2. The method according to claim 1, wherein the calculating, by using a language model, a compliance degree of each first candidate summary in the first candidate summary set to obtain a first candidate summary with a maximum compliance degree specifically includes:

processing the second candidate abstract by using a language model to obtain the smoothness of the second candidate abstract;

selecting part of the second candidate digests according to the size of the popularity;

and calculating the compliance degree of the first candidate abstract corresponding to the second candidate abstract of the selected part by using the language model to obtain the first candidate abstract with the maximum compliance degree.

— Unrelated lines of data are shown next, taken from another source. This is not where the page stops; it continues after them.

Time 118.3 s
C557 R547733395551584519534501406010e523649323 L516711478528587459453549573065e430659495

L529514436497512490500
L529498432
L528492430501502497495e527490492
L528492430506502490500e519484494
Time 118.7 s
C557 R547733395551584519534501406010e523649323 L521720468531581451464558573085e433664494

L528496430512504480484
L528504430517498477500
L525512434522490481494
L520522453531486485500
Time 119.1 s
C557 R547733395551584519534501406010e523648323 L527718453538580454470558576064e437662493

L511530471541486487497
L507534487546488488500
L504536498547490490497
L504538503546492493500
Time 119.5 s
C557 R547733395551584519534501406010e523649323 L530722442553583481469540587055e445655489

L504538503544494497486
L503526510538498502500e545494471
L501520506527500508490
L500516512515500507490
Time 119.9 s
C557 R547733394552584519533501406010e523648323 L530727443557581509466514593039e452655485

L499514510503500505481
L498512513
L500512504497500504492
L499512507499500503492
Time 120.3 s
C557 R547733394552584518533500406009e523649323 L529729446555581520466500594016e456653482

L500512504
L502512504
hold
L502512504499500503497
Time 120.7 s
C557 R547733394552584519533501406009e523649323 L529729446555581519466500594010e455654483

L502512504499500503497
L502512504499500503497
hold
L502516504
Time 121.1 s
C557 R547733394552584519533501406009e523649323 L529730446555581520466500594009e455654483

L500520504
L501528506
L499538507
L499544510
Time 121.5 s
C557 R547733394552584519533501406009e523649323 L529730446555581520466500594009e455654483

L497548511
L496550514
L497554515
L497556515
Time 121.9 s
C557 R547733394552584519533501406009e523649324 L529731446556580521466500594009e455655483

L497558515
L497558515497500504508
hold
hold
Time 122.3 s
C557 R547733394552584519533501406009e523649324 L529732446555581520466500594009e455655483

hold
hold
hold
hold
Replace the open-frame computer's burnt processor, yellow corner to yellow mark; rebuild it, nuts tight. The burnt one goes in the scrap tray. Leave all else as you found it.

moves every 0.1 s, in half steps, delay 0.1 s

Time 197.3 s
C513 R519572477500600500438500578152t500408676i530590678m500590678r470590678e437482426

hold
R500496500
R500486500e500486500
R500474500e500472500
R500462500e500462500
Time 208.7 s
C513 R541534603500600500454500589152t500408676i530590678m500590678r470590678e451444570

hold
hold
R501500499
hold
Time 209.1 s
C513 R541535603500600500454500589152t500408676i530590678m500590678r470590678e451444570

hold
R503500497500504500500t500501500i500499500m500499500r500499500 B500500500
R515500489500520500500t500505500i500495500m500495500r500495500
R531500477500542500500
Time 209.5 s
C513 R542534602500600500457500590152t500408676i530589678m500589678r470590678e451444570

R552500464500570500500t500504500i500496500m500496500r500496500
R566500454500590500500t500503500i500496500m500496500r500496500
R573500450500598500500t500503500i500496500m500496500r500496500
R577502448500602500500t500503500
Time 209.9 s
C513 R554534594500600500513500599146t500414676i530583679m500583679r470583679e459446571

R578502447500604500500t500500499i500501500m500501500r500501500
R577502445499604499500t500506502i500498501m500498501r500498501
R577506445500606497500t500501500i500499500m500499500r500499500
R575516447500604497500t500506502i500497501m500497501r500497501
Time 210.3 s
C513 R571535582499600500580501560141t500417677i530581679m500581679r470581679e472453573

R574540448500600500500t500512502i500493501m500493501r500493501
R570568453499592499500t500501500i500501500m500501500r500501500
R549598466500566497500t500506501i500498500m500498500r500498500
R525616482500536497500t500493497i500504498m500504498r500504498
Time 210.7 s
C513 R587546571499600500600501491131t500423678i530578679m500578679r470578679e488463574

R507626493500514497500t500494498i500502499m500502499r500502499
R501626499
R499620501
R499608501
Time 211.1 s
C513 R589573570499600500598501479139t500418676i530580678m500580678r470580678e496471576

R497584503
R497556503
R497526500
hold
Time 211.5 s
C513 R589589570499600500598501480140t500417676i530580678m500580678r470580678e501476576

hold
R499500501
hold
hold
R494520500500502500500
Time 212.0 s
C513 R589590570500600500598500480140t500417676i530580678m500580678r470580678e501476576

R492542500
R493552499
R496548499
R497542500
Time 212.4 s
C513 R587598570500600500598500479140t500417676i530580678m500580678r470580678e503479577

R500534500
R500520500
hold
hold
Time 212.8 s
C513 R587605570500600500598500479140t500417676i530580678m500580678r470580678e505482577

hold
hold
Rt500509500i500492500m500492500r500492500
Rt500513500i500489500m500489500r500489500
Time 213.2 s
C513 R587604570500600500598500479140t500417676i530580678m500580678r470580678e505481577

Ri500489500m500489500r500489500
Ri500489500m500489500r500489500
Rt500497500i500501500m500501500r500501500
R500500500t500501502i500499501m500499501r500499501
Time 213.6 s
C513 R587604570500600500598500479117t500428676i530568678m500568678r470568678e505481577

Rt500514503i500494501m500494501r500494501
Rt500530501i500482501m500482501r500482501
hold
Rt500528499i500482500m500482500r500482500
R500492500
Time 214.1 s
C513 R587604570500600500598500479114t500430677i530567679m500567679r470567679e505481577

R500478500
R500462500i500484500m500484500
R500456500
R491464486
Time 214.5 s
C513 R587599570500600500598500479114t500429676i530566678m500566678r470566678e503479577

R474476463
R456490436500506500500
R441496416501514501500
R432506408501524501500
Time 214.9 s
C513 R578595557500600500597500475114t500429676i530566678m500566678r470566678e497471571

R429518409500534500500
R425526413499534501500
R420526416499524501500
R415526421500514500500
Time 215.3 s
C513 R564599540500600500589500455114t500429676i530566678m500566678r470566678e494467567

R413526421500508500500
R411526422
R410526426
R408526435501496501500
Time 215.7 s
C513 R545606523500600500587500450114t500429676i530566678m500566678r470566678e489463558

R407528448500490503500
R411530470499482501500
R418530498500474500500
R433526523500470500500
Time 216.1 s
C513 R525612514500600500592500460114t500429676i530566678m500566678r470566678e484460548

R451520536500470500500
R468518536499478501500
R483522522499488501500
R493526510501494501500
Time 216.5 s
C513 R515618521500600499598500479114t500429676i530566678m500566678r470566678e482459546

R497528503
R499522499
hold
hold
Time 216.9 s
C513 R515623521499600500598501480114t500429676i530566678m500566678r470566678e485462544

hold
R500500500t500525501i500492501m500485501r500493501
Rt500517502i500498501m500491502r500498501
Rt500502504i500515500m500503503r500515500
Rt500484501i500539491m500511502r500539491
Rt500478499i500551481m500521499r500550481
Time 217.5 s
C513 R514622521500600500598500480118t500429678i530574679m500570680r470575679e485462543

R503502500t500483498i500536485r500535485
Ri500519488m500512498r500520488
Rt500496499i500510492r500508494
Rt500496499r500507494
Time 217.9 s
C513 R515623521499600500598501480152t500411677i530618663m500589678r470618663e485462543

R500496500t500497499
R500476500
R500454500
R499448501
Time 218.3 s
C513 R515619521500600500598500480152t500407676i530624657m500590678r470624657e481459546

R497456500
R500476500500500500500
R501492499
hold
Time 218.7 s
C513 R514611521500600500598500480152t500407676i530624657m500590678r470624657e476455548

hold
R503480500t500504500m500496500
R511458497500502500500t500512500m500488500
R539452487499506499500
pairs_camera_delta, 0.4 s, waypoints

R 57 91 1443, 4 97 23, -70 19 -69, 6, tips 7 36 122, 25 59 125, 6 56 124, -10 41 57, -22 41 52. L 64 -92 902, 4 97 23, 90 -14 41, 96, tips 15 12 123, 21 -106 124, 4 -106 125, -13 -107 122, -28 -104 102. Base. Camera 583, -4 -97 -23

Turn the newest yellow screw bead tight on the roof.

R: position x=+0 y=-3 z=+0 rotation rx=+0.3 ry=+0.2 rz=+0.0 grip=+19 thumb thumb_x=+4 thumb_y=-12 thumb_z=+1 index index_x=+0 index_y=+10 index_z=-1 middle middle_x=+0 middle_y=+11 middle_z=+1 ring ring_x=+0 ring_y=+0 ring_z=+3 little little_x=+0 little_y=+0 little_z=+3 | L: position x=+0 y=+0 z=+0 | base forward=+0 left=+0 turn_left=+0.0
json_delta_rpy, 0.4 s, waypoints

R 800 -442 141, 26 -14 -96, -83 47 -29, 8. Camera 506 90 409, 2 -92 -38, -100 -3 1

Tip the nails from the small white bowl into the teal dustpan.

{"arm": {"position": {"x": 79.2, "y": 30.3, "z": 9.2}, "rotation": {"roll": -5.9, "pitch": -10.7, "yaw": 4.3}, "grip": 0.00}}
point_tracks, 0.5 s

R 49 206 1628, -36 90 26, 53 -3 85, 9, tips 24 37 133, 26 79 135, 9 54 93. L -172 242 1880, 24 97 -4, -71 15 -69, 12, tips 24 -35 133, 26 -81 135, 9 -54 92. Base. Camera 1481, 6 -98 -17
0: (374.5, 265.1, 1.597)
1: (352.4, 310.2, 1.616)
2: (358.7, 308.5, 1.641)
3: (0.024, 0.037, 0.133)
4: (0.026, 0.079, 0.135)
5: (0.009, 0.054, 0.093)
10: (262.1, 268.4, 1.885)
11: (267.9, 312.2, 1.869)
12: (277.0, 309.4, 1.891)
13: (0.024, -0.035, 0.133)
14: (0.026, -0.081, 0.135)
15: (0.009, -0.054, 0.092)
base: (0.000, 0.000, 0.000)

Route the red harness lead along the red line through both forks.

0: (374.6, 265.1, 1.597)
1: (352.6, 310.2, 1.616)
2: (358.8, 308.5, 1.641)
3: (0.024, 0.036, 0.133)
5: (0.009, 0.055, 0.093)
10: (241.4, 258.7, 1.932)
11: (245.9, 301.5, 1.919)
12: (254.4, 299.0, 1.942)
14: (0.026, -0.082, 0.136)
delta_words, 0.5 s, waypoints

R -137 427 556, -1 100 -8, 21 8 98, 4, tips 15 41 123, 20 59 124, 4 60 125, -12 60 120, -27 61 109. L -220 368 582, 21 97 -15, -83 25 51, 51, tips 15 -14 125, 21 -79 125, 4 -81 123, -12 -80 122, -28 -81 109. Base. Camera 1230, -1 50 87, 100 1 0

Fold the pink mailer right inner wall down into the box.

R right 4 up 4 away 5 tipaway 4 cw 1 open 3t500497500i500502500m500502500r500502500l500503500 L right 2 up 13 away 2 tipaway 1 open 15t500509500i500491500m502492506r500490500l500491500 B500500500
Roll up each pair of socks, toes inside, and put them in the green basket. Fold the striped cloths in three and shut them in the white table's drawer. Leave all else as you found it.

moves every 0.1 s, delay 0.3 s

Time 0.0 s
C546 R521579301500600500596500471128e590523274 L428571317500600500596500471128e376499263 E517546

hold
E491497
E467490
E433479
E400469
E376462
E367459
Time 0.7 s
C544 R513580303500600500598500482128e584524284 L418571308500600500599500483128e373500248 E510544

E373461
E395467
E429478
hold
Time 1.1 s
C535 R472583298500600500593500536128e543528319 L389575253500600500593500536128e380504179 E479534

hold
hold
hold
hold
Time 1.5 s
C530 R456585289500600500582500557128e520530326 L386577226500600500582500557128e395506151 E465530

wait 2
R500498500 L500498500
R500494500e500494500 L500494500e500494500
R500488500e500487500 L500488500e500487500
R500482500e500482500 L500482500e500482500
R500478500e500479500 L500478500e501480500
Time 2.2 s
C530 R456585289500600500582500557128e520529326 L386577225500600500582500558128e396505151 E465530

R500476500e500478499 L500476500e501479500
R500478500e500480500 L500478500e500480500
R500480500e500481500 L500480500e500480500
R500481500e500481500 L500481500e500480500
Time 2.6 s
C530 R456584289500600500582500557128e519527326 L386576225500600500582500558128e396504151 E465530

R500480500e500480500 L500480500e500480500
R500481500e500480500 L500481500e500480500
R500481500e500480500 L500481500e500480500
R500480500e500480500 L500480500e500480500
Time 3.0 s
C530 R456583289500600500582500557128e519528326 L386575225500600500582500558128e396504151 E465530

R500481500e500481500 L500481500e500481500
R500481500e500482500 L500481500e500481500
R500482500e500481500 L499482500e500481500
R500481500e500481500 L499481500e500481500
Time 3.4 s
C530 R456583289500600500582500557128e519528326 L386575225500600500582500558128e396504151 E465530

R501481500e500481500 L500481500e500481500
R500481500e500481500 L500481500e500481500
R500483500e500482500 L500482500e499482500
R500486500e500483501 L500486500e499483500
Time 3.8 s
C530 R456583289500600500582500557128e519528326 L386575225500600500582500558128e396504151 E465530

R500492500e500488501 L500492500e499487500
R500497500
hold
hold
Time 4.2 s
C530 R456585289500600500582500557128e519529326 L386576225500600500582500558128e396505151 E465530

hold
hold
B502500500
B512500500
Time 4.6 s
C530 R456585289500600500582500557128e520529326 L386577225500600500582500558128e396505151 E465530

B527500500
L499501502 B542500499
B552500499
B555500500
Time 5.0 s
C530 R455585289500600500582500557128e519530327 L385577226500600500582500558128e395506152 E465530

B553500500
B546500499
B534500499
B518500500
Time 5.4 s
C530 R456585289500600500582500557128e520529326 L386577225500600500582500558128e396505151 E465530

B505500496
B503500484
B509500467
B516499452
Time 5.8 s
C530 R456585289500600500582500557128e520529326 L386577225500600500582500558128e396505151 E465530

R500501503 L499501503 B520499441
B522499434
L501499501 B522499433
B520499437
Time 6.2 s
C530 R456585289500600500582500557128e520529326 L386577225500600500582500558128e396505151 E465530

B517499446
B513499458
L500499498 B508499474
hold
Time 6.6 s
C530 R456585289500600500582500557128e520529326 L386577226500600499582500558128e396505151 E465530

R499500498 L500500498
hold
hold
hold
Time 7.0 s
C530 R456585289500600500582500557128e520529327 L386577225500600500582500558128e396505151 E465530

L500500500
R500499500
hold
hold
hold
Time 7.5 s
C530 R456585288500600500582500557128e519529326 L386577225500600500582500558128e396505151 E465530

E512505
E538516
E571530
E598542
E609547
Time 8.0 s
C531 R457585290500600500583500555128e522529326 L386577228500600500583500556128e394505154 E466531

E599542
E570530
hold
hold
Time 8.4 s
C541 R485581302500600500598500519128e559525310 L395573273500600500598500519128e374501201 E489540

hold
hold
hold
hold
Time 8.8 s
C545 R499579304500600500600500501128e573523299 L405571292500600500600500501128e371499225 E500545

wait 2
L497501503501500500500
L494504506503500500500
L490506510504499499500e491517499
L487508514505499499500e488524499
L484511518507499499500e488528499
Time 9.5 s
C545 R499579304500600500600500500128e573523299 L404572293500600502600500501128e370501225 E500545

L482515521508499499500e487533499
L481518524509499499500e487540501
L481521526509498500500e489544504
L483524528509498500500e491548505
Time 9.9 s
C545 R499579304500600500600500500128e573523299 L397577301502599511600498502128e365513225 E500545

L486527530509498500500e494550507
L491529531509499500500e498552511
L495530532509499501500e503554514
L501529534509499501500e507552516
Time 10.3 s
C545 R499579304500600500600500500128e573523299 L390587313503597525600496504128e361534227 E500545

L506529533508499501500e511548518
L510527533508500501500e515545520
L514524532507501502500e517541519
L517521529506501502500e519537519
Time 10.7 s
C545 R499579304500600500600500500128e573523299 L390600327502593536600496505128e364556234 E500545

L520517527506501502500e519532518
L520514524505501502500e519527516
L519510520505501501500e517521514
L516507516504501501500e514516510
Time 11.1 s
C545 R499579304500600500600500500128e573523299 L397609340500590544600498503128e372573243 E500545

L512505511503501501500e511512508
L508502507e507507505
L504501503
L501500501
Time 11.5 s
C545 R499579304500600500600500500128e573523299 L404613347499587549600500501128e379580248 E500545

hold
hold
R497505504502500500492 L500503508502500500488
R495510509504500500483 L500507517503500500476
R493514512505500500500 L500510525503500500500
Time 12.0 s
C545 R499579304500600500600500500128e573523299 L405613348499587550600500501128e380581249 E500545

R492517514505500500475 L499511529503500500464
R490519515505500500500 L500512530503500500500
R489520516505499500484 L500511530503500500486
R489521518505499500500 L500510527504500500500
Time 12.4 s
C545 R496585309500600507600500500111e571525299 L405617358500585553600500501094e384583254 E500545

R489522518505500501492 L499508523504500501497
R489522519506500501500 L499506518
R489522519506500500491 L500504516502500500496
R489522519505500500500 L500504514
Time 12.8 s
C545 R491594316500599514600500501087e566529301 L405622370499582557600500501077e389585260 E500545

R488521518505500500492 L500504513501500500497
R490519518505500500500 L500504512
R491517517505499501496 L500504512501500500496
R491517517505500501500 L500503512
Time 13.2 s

3. The method according to claim 2, wherein the extracting partial abstract sentences from the first candidate abstract to generate a second candidate abstract specifically comprises:

and extracting the first M summary sentences of the first candidate summary to generate a second candidate summary, wherein M is a positive integer and is less than or equal to N.

4. The method according to any one of claims 1 to 3, wherein the calculating, by using a language model, the compliance of each first candidate summary in the first candidate summary set specifically includes:

5. The method according to claim 4, wherein said summing the N probabilities to obtain the compliance of the first candidate summary specifically comprises: calculating the compliance degree of the first candidate abstract according to the following formula;

6. The method of any of claims 1 to 3, wherein the extracting at least one abstract sentence from a plurality of text chapters comprises:

extracting at least one subject term from the plurality of text chapters;

calculating the correlation degree of the subject term and the text chapters;

and selecting part of the text chapters according to the relevance, and extracting at least one abstract sentence from the part of the text chapters.

7. The method of claim 6, wherein the calculating the relevancy of the subject term and the text chapter comprises:

calculating the relevance of the subject word and the text chapters aiming at each subject word and each text chapter;

and calculating the sum of all the relevance degrees corresponding to the text chapters aiming at each text chapters to obtain the relevance degrees of the subject word and the text chapters.

8. An apparatus for generating a summary, comprising:

the arrangement module is used for carrying out full arrangement on the at least one abstract sentence to generate a first candidate abstract set; wherein the first set of candidate digests comprises at least one first candidate digest;

and the calculation module is used for calculating the compliance of each first candidate abstract in the first candidate abstract set by using a language model so as to obtain the first candidate abstract with the maximum compliance.

9. An electronic device, comprising:

a memory for storing a program;

a processor for executing the program stored in the memory, the processor being configured to perform the digest generation method according to any one of claims 1 to 7 when the program is executed.

10. A computer-readable storage medium comprising instructions which, when executed on a computer, cause the computer to perform the digest generation method according to any one of claims 1 to 7.